In most protocols the master device will dictate the speed of communiciation. I2C is a bit smarter in that a slave can ask the master to slow down. This mechanism is called clock stretching.
Signals on the I2C bus are never driven "high" by any bus-device. There is a passive pullup that creates the "high" level, and bus-devices can pull the signals low. Clock stretching works by the slave pulling the clock signal low during the time that it is not yet ready to recieve the next clock pulse. A master should check that the clock signal has become high before proceding with the next clock pulse.
The problem with the BCM2835 is that it checks if the clock signal has become "high" just nanonseconds before it would normally pull the clock signal low.

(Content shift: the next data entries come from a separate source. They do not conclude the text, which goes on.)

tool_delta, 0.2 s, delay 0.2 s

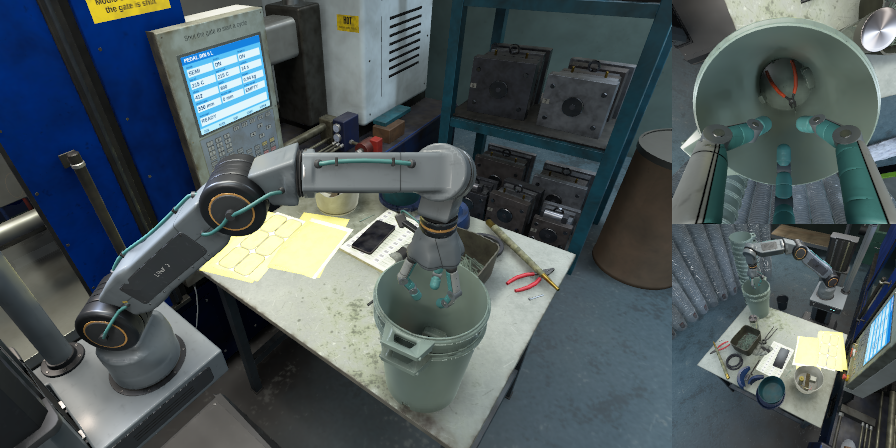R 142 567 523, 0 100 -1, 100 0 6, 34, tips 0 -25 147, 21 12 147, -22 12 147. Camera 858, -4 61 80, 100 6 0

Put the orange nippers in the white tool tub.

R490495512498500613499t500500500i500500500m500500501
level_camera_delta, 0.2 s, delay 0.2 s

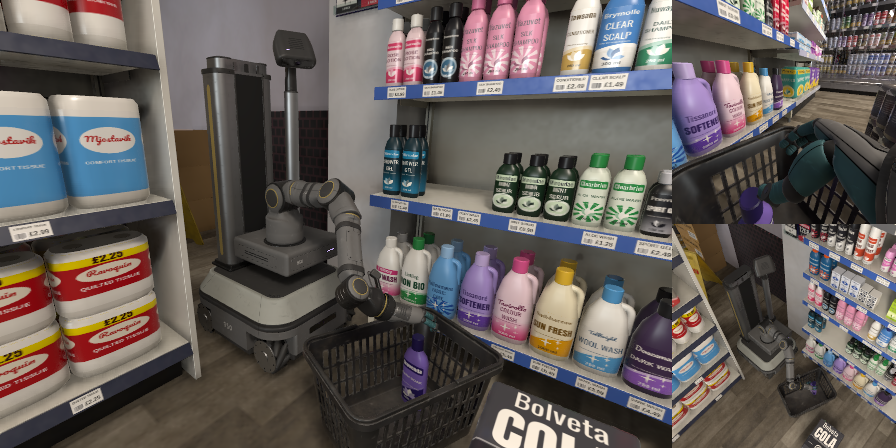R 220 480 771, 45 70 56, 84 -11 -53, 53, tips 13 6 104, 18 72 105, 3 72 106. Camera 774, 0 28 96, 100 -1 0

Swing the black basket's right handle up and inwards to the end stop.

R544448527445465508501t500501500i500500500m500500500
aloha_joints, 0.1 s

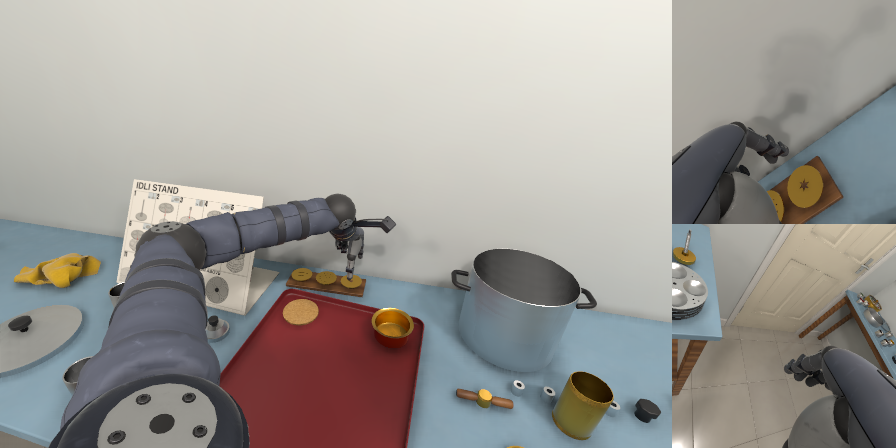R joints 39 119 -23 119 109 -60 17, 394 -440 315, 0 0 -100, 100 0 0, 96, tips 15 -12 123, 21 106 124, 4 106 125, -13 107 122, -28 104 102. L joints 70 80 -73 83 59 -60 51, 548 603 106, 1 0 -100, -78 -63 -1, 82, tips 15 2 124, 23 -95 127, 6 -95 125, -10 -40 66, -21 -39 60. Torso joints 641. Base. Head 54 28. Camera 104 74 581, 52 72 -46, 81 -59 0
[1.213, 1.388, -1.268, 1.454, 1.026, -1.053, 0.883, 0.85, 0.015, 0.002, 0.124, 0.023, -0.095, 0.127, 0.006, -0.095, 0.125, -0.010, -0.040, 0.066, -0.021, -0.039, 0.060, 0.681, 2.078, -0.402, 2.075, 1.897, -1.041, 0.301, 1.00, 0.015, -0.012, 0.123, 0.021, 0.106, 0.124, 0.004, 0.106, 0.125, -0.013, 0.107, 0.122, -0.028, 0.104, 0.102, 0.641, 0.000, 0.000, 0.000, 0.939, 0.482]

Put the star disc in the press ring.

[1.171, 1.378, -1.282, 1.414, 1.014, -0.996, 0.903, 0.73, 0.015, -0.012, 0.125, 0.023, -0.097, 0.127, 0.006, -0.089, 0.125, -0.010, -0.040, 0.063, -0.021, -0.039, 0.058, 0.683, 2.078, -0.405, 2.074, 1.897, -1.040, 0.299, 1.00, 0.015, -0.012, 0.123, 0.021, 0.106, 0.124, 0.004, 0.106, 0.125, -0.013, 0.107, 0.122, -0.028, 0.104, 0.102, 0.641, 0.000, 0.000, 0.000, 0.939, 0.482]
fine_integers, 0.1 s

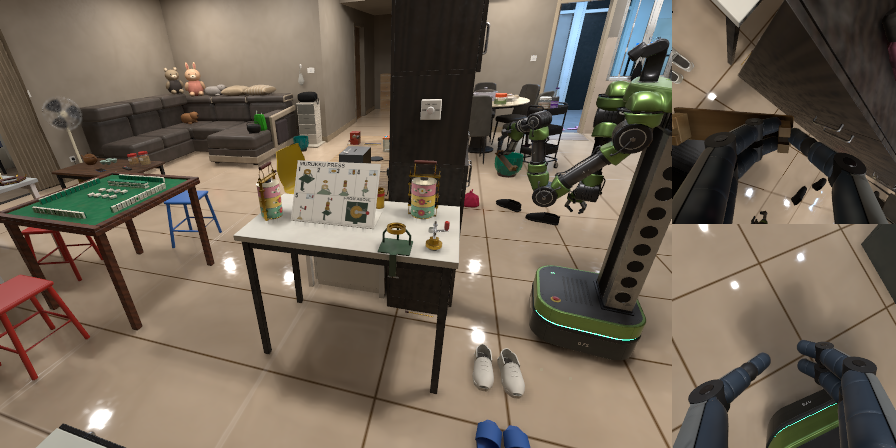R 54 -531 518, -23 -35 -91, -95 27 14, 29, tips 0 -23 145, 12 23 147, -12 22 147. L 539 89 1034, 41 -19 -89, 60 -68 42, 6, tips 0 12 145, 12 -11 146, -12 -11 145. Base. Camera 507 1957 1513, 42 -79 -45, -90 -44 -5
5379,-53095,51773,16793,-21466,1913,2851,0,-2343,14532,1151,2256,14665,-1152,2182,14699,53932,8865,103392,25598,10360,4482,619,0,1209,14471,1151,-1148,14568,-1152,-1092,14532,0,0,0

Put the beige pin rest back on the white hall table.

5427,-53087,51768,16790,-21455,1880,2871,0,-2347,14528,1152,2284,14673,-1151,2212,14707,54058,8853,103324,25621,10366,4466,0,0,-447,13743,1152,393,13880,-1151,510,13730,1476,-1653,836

If it determines that the clock signal is low, it will proceed by trying again a bit later. Clock stretching as it is supposed to work. When the slave does not do clock stretching the BCM2835 will see a high, and proceed to pull the clock signal low. Also good.
However, bad things can happen when the slave does clock stretching but is ready just nanoseconds before the BCM2835 checks the signal. The clock signal will go high, the BCM2835 sees a high signal and proceeds with pulling the signal low again shortly thereafter. The "high" period of the clock pulse can then be as short as 80 ns.
For the bitwizard I2C boards this is a problem: Short pulses on the SCL line are filtered out as "glitches". So whereas the BCM2835 then thinks it is providing the next "low" SCL period, our board still sees the previous clock-low-period. Master and slave are desynchronized and this leads to problems (i.e. our board seeing a different datavalue, our board not sending an ACK because it expects another bit, and the actual ACK extending into the "bus idle" period that follows a transaction (this foils the "start" condition of the next transactions)).
This is hardware-bug in the BCM2835.
What can be done about this?
Not much: It is a hardware bug. You can't upgrade the existing hardware without making new chips.
The BitWizard I2C boards now time the release of the SCL signal about 5 (or 15) microseconds after the clock edge. This puts the release about 5 microseconds away from the sampling and reassertion of the SCL signal by the BCM2835. Although the 5 microsecond clock pulse is officially way out of spec for a 100kHz I2C bus, it is reliably detected by our hardware.
The consequence of this is however that we have to assume a 100kHz clock. If the clock is not 100kHz, the BCM2835 bug might be triggered.
So... Due to a bug in the BCM2835 SOC hardware, it is strongly recommended to use the default 100kHz clock and nothing else.